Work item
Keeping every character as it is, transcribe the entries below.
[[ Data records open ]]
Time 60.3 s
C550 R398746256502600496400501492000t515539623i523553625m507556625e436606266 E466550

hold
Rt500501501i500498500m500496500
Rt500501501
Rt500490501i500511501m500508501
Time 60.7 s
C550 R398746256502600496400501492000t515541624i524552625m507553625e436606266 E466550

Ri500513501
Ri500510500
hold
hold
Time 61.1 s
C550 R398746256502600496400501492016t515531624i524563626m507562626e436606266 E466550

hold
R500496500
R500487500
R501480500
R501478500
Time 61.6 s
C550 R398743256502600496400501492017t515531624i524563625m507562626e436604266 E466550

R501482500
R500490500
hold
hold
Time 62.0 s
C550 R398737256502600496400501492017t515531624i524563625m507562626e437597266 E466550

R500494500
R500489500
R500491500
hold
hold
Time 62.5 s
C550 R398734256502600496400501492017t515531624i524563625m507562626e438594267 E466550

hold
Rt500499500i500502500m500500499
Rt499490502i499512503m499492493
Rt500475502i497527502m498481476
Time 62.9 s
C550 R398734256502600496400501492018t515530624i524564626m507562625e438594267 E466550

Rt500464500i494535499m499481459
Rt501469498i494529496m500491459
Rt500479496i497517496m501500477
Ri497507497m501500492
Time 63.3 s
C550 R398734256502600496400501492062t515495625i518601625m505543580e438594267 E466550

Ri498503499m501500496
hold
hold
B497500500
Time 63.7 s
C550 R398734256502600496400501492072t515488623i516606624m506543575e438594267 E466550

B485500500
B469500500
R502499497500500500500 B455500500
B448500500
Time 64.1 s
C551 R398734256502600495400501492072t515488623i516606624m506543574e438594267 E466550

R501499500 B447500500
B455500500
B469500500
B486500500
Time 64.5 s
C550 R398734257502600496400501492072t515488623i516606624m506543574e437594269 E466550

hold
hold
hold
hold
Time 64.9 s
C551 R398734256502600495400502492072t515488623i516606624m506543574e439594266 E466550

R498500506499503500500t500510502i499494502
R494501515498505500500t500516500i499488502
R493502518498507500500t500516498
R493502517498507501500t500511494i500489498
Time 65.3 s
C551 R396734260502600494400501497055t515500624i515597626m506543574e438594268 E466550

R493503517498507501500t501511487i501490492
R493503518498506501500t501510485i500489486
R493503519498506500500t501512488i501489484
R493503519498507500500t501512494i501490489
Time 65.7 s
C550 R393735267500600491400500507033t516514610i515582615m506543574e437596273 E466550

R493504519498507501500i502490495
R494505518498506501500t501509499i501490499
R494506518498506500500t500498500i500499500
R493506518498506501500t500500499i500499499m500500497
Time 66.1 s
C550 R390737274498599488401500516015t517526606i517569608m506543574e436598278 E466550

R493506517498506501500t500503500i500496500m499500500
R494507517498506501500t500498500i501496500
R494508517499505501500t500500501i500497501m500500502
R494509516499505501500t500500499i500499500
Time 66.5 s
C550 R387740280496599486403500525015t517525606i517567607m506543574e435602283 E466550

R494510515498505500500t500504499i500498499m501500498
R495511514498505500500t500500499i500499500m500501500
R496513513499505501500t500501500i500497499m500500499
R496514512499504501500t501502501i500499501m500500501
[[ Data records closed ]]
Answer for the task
Time 60.3 s
C550 R398746256502600496400501492000t515539623i523553625m507556625e436606266 E466550

hold
Rt500501501i500498500m500496500
Rt500501501
Rt500490501i500511501m500508501
Time 60.7 s
C550 R398746256502600496400501492000t515541624i524552625m507553625e436606266 E466550

Ri500513501
Ri500510500
hold
hold
Time 61.1 s
C550 R398746256502600496400501492016t515531624i524563626m507562626e436606266 E466550

hold
R500496500
R500487500
R501480500
R501478500
Time 61.6 s
C550 R398743256502600496400501492017t515531624i524563625m507562626e436604266 E466550

R501482500
R500490500
hold
hold
Time 62.0 s
C550 R398737256502600496400501492017t515531624i524563625m507562626e437597266 E466550

R500494500
R500489500
R500491500
hold
hold
Time 62.5 s
C550 R398734256502600496400501492017t515531624i524563625m507562626e438594267 E466550

hold
Rt500499500i500502500m500500499
Rt499490502i499512503m499492493
Rt500475502i497527502m498481476
Time 62.9 s
C550 R398734256502600496400501492018t515530624i524564626m507562625e438594267 E466550

Rt500464500i494535499m499481459
Rt501469498i494529496m500491459
Rt500479496i497517496m501500477
Ri497507497m501500492
Time 63.3 s
C550 R398734256502600496400501492062t515495625i518601625m505543580e438594267 E466550

Ri498503499m501500496
hold
hold
B497500500
Time 63.7 s
C550 R398734256502600496400501492072t515488623i516606624m506543575e438594267 E466550

B485500500
B469500500
R502499497500500500500 B455500500
B448500500
Time 64.1 s
C551 R398734256502600495400501492072t515488623i516606624m506543574e438594267 E466550

R501499500 B447500500
B455500500
B469500500
B486500500
Time 64.5 s
C550 R398734257502600496400501492072t515488623i516606624m506543574e437594269 E466550

hold
hold
hold
hold
Time 64.9 s
C551 R398734256502600495400502492072t515488623i516606624m506543574e439594266 E466550

R498500506499503500500t500510502i499494502
R494501515498505500500t500516500i499488502
R493502518498507500500t500516498
R493502517498507501500t500511494i500489498
Time 65.3 s
C551 R396734260502600494400501497055t515500624i515597626m506543574e438594268 E466550

R493503517498507501500t501511487i501490492
R493503518498506501500t501510485i500489486
R493503519498506500500t501512488i501489484
R493503519498507500500t501512494i501490489
Time 65.7 s
C550 R393735267500600491400500507033t516514610i515582615m506543574e437596273 E466550

R493504519498507501500i502490495
R494505518498506501500t501509499i501490499
R494506518498506500500t500498500i500499500
R493506518498506501500t500500499i500499499m500500497
Time 66.1 s
C550 R390737274498599488401500516015t517526606i517569608m506543574e436598278 E466550

R493506517498506501500t500503500i500496500m499500500
R494507517498506501500t500498500i501496500
R494508517499505501500t500500501i500497501m500500502
R494509516499505501500t500500499i500499500
Time 66.5 s
C550 R387740280496599486403500525015t517525606i517567607m506543574e435602283 E466550

R494510515498505500500t500504499i500498499m501500498
R495511514498505500500t500500499i500499500m500501500
R496513513499505501500t500501500i500497499m500500499
R496514512499504501500t501502501i500499501m500500501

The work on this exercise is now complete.